Question

A softball of mass 0.220 kg that is moving with a speed of 5.5 m/s (in the positive direction) collides head-on and elastically with another ball initially at rest. Afterward the incoming softball bounces backward with a speed of 3.9 m/s. (a) Calculate the velocity of the target ball after the collision. (b) Calculate the mass of the target ball.

Answer 1

Answer:

The velocity and mass of the target ball are 1.6 m/s and 1.29 kg.

Explanation:

Given that,

Mass of softball = 0.220 kg

Speed = 5.5 m/s

(a).

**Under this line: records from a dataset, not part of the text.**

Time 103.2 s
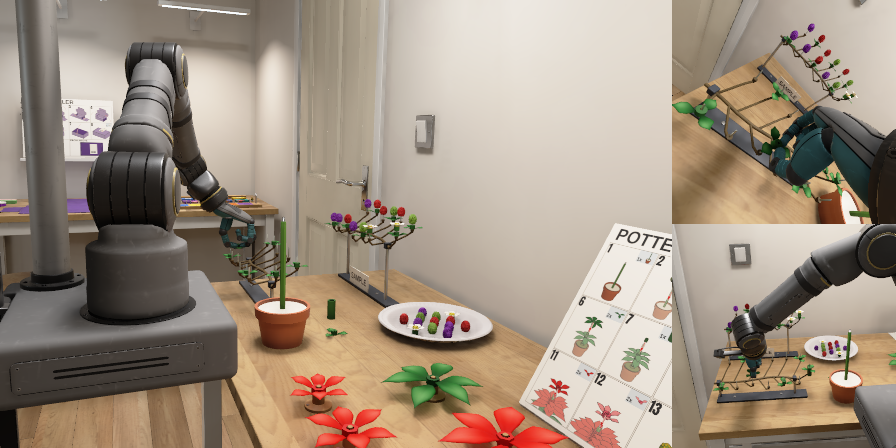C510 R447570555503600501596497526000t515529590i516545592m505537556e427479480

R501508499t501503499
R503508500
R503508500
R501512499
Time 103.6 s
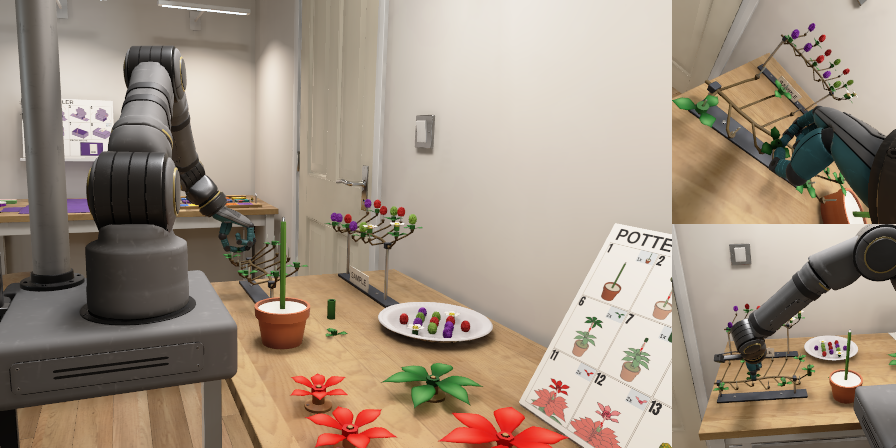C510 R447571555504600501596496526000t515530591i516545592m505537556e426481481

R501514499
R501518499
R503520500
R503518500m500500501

We need to calculate the velocity of the target ball

Using conservation of momentum

$m_{1}u_{1}+m_{2}u_{2}=m_{1}v_{1}+m_{2}v_{2}$

$0.220\times5.5+m_{2}\times0=0.220\times(-3.9)+m_{2}v_{2}$

$1.21=-0.858+m_{2}v_{2}$

$m_{2}v_{2}=2.068$....(I)

The velocity approach is equal to the separation of velocity

$u_{1}-u_{2}=v_{2}-v_{1}$

$5.5-0=v_{2}-(-3.9)$

$v_{2}=1.6\ m/s$

(b). We need to calculate the mass of the target ball

Now, Put the value of v₂ in equation (I)

$m_{2}\times1.6=2.068$

$m_{2}=\dfrac{2.068}{1.6}$

$m_{2}=1.29\ kg$

Hence, The velocity and mass of the target ball are 1.6 m/s and 1.29 kg.